A View From Middle England - Conservative with a slight libertarian touch - For Christian charity and traditional belief - Free Enterprise NOT Covert Corporatism

Thursday, February 18, 2010

Stephen Gately PCC complaint rejected

The article written in the Daily Mail last October by Jan Moir upset quite a few people. In fact the Press Complaints Commission (PCC) received a record 25,000 complaints about the comment piece which was perceived by many to be homophobic. Now that the PCC has ruled it met the criteria of free speech more complaints are coming in about the PCC's judgement.

Free speech in Britain is being seriously undermined by certain interest groups that say you cannot express an opinion if that opinion is trenchant and totally opposite to a specific interest group. Any discussion of homosexuality that introduces opinions that see it as "not normal" is rounded upon as being "homophobic". Homophobia is only a perceived phobia against homosexuals and not against men in general or against similar things. So a person cannot be held to be homophobic about heterosexual men or twins or semi-detached houses. The English language is hostage to those who want to create their own words and meanings. Humpty Dumpty was not wrong.
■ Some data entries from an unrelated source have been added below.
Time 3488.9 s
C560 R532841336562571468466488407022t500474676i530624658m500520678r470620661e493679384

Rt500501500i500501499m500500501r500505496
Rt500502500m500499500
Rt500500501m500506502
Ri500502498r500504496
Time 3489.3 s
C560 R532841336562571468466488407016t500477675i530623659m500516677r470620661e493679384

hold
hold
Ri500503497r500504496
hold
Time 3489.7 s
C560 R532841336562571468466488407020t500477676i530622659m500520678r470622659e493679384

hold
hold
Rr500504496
The article was indeed strongly-worded. I did not read it then but have done since. Regardless of whether Gately was a homosexual or not, the article was prurient and disrespectful. My humble opinion, of course. If Moir wanted to write about such stuff she could have done it in a different context. But this raises the question of rights and privileges. It seems that certain sections of the community (community meaning us all and not an interest group) want their position to be outside the scope of criticism or discussion. But it is fair game to denigrate and abuse others because they are seen as "old-fashioned" or "reactionary".

I find it upsetting that the media in general finds it amusing to mock and denigrate religious symbols and sacred beliefs. But I'm not going to try to get the perpetrators arrested, or fined, or censured. Because I feel free speech, so long as it does not incite violence or physical hatred, is something to be cherished. If we do not have the freedom to speak our minds, then we need to accept we will become a cowering breed of pyscophantic followers.
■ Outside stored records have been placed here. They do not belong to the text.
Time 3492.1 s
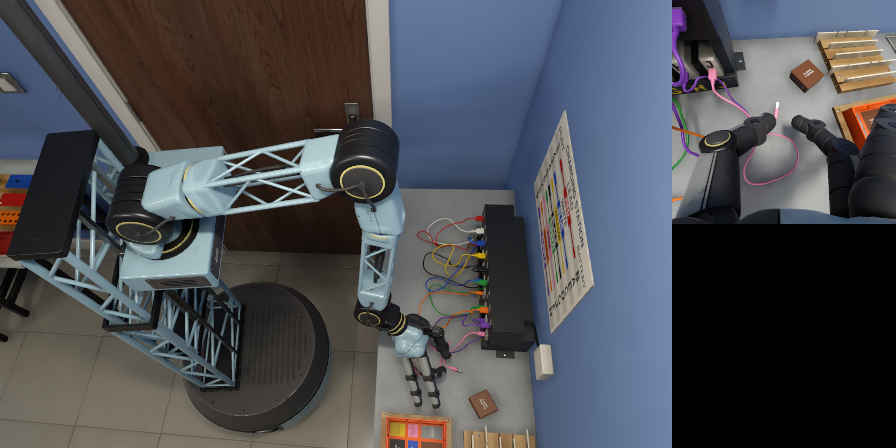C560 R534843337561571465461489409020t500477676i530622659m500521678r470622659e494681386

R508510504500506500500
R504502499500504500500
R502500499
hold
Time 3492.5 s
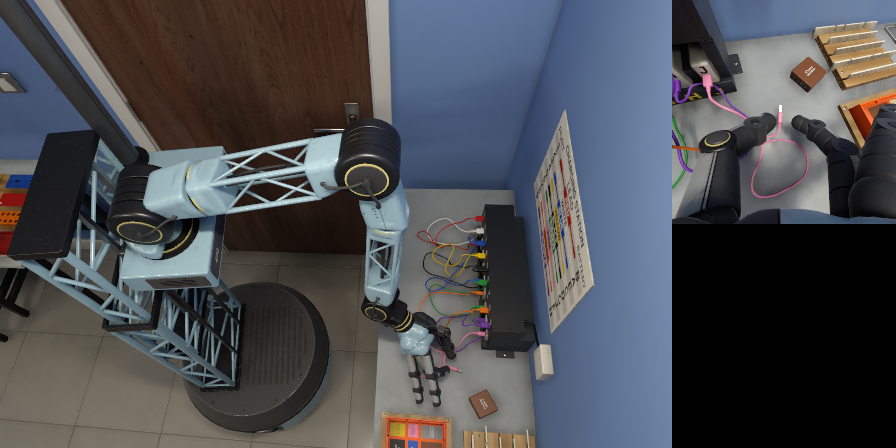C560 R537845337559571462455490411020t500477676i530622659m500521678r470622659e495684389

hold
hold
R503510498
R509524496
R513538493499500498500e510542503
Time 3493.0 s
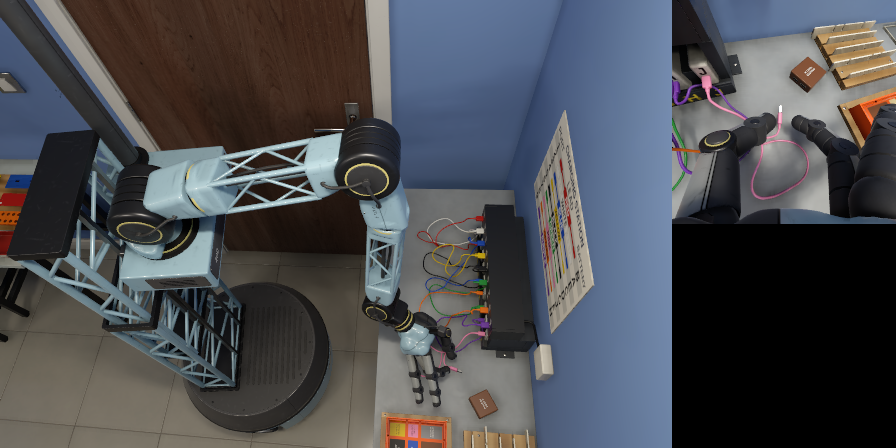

Last night I was shopping and the supermarket was throwing away bagloads of bread (which happens nightly). I pointed out this to a girl who was filling a plastic bag full of donuts, bread rolls, anything that she could get her hands on. As I disapprove of this arrogant wastage policy of supermarkets I spoke up. The reply was "It get's recycled". One has to wonder whether as bread or as fertiliser for the next wheat crop. A fellow customer felt this was a standard reply that they have "been told to say".

Without free speech we get no change. We cannot highlight rights and wrongs. I trust we can continue to speak our minds without fear or favour, so long as it is with the pen and not the sword.